There are three distribution channels: direct, short, and long. These three distribution channels can coexist in a single distribution strategy.
Direct channels refer to sales that are made directly from producer to consumer. This concerns different sectors of the economy from primary to tertiary: sale in a craftsman’s shop-workshop, sale at the farm, sale at markets, fairs and shows by producers, etc.
The main advantage of this direct circuit is that it eliminates all intermediaries and therefore ensures large margins for the producer, who is free to set his selling price. It also makes it possible to create a more personal relationship between producers and consumers, to make production methods known, to promote the know-how specific to the company. For the seller who is also the producer, this direct link with customers allows him in vivo to see what pleases customers, what they expect from the products, what are the obstacles to purchasing or, on the contrary, the triggers, etc.
There are also drawbacks to direct sales, the main one being the obligation to store their products at their place of work or in a room, which induces additional expenses linked to the real estate cost of storage and compulsory insurance.
Short circuits are developing more and more. You have noticed that to escape the proliferation of intermediaries, small producers join forces in collectively managed points of sale. Whether it is AMAP, farmers’ markets, pop-up shops, or others, new short circuits are flourishing. They mingle with traditional short circuits such as restaurateurs, small shops, street vendors, etc. Here too, the idea is to limit the margins due to intermediaries.
The short circuit, therefore, has a unique intermediary between the producer and the consumer.

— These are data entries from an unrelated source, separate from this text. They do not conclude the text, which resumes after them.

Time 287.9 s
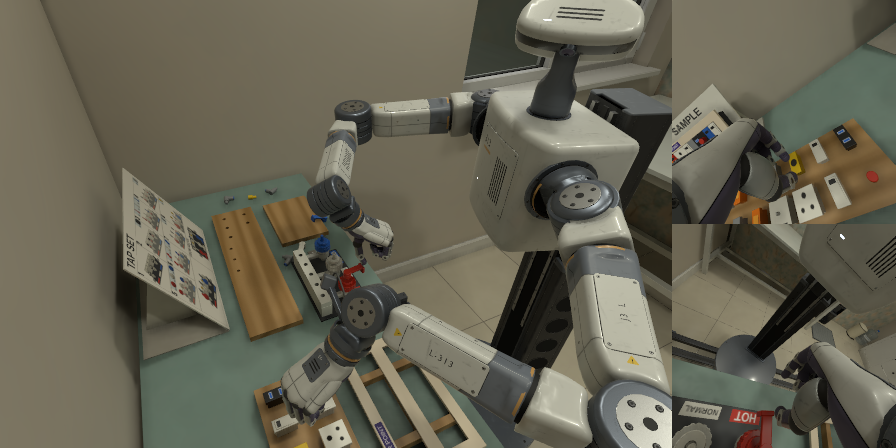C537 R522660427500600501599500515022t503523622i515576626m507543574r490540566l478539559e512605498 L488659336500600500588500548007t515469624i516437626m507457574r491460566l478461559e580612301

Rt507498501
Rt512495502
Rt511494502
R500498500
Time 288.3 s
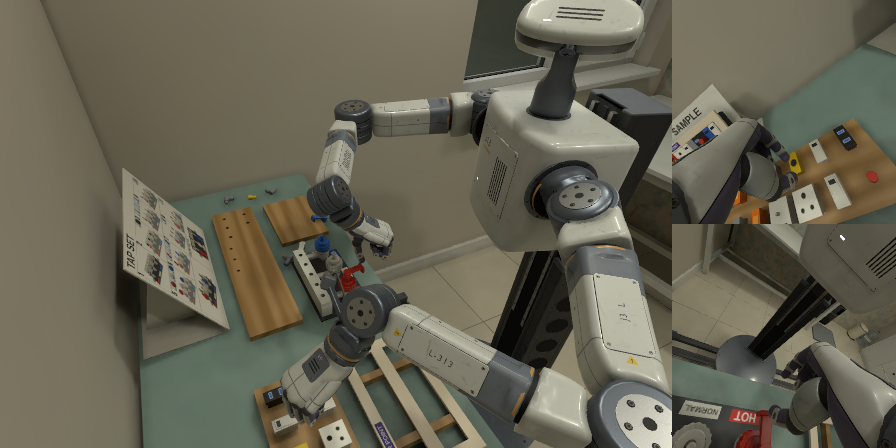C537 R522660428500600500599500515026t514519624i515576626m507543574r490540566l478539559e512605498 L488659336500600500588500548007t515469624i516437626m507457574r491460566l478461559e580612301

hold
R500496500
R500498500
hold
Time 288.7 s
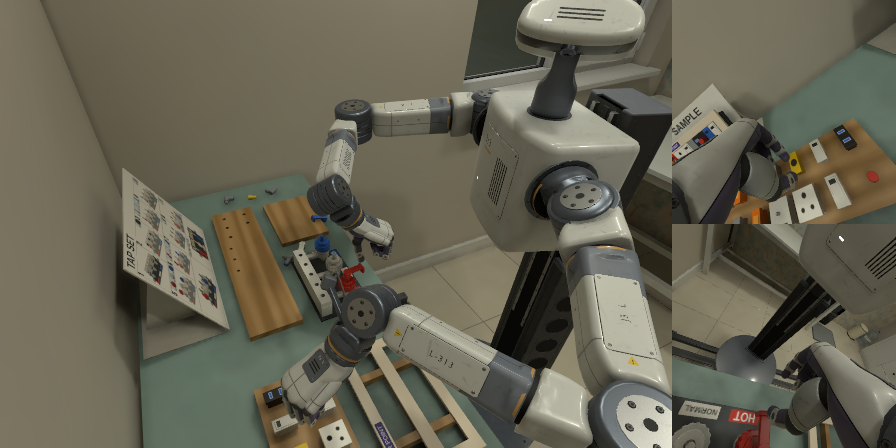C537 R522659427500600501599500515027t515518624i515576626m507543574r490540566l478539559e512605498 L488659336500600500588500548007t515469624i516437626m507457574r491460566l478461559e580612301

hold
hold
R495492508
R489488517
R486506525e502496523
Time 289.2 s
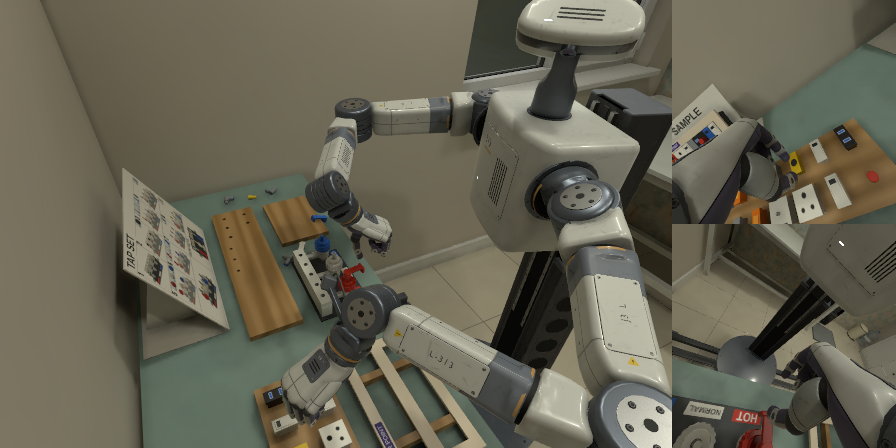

It requires from the producer a storage capacity for its goods but also great reactivity for its deliveries to limit stock outs at points of sale.

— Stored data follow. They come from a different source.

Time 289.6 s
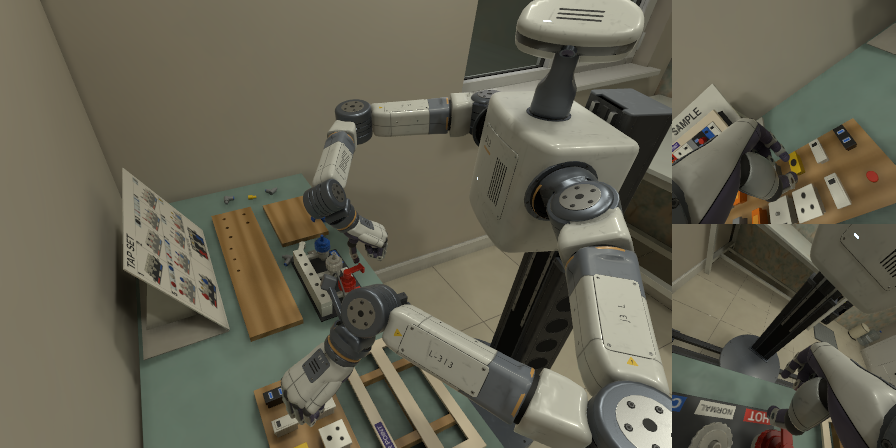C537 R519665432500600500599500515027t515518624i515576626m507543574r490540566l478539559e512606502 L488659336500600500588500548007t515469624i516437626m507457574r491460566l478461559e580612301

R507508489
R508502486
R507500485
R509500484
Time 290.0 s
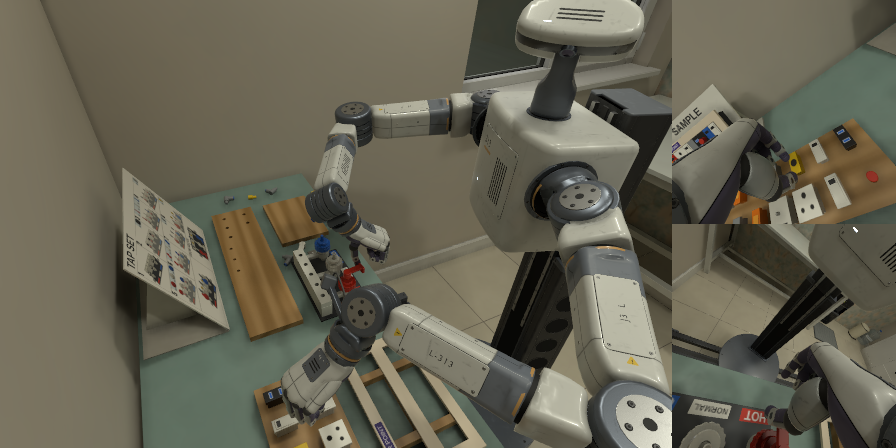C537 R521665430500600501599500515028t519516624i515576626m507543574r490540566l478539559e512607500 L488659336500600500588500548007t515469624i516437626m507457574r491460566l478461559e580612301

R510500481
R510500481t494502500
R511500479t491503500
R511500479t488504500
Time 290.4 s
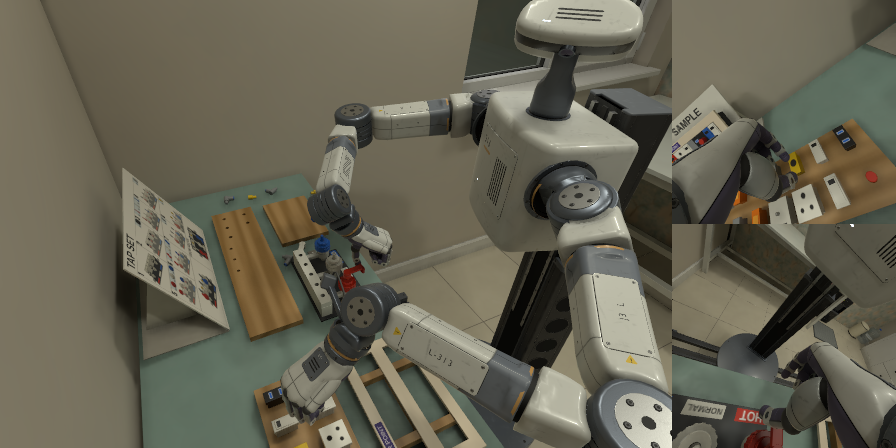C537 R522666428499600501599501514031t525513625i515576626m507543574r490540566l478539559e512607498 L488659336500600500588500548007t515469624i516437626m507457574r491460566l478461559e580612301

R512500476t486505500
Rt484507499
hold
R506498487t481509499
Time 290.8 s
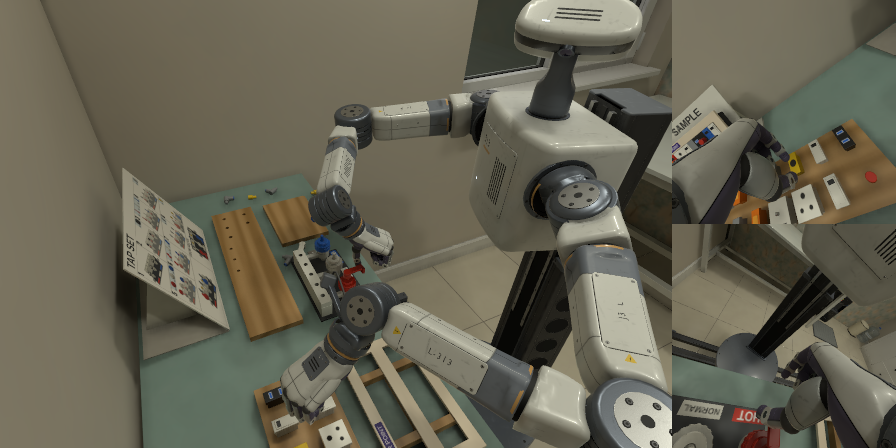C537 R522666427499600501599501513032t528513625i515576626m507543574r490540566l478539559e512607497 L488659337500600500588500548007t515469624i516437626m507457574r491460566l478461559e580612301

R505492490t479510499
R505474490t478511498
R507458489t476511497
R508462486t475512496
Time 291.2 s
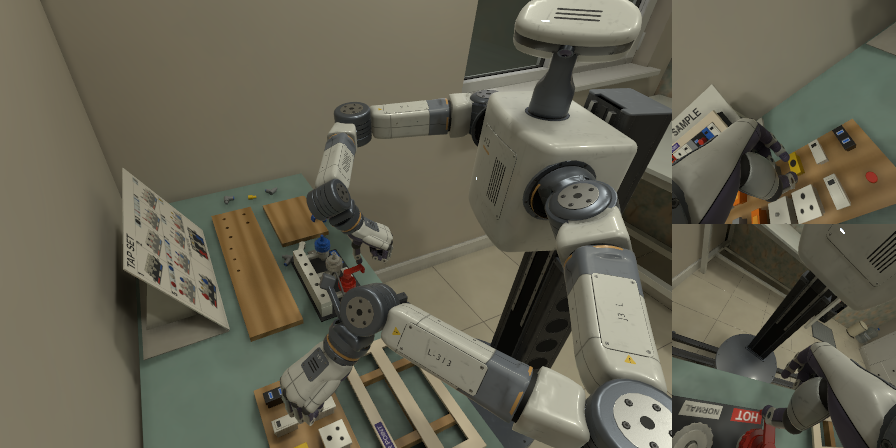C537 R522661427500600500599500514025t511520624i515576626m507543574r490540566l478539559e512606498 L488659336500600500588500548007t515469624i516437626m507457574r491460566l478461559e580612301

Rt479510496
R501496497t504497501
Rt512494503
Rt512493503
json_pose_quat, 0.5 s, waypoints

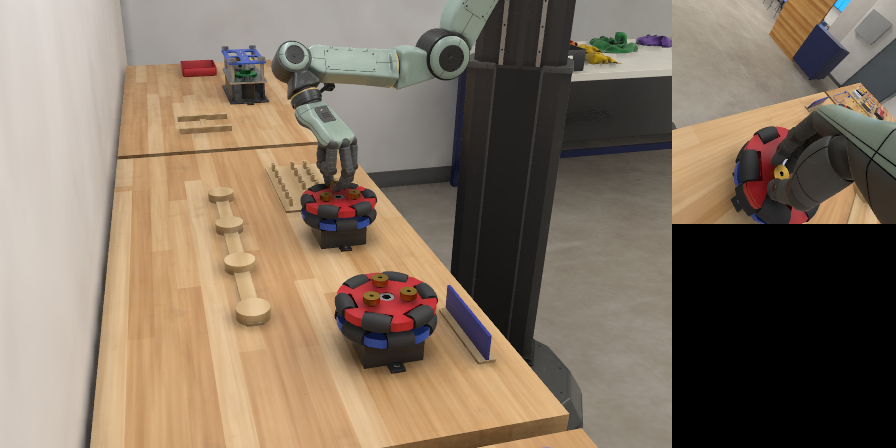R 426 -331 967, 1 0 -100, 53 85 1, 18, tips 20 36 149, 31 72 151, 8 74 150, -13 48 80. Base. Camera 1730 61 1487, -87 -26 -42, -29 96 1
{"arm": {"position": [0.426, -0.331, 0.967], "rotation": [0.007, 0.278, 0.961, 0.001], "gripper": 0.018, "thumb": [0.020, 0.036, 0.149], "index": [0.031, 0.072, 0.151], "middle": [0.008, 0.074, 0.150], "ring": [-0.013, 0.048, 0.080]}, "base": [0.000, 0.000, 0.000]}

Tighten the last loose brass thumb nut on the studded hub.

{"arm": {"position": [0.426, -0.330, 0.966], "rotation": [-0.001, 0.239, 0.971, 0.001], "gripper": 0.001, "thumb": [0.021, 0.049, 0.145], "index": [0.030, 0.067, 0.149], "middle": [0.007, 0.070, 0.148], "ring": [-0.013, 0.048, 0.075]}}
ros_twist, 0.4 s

In the context of sustainable development and local consumption, the short circuit is popular with consumers just like the direct circuit.
Long circuits are those which involve more than one intermediary. Their major advantage is to free the producer from the costs associated with marketing and sales. It also makes it possible to reach customers who are otherwise inaccessible due to their geographic distance, their consumption habits, or other factors.

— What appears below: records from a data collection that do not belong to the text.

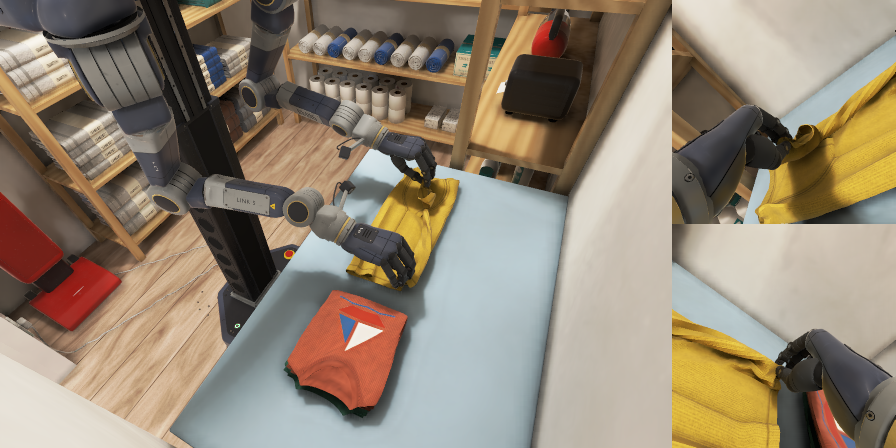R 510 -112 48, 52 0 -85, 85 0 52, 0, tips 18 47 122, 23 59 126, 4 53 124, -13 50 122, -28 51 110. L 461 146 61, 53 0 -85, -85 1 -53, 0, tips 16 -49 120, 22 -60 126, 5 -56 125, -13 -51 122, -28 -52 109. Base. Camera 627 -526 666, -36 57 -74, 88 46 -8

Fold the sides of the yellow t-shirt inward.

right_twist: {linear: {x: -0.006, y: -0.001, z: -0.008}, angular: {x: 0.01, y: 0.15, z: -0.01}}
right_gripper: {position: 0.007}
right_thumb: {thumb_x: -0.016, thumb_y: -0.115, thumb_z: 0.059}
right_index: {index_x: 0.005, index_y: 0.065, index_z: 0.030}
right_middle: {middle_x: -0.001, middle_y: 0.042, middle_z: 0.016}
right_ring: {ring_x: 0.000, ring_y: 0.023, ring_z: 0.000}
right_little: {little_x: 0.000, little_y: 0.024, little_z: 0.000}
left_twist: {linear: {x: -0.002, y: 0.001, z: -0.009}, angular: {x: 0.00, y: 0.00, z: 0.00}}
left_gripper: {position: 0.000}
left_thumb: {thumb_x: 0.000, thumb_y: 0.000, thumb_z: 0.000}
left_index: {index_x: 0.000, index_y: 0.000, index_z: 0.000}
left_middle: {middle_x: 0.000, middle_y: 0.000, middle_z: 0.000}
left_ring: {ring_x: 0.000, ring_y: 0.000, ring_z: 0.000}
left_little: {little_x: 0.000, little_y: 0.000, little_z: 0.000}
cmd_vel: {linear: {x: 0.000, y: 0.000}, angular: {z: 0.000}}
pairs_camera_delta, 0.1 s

The disadvantages of long circuits are real. The question of the profit margin which returns to the producer is the problem mainly posed by this type of circuit. In the case of farmers, long circuits turn out to be catastrophic since the producer is not free to set the selling price to the end customer or even to the various intermediaries. Thus, many farmers, for lack of sufficient distribution channels, find themselves forced to sell at a loss when, at the same time, the major distribution brands and the food industry are earning significant margins.
Being in control of the distribution of its products and services is therefore essential for the vitality of a company.
There are different types of distribution channels: omnichannel, multi-channel, cross channel. Refer to our articles dedicated to distribution channels for more information.
Depending on the distribution strategy chosen by the company, distribution takes place on an intensive, exclusive, selective, or franchise basis. The distribution method must of course be consistent with the chosen distribution channel but also with the positioning of the product and the company to correspond to the commercial strategy.